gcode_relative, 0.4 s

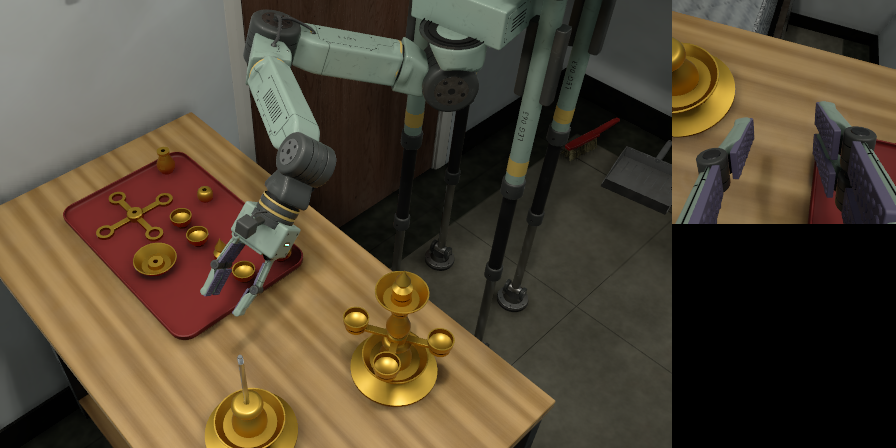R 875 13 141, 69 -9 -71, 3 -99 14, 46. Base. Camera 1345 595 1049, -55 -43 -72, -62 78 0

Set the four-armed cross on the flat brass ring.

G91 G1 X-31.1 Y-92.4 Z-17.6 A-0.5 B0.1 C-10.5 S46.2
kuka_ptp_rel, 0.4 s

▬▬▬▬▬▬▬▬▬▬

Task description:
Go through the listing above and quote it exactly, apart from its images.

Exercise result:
gcode_relative, 0.4 s

R 875 13 141, 69 -9 -71, 3 -99 14, 46. Base. Camera 1345 595 1049, -55 -43 -72, -62 78 0

Set the four-armed cross on the flat brass ring.

G91 G1 X-31.1 Y-92.4 Z-17.6 A-0.5 B0.1 C-10.5 S46.2
kuka_ptp_rel, 0.4 s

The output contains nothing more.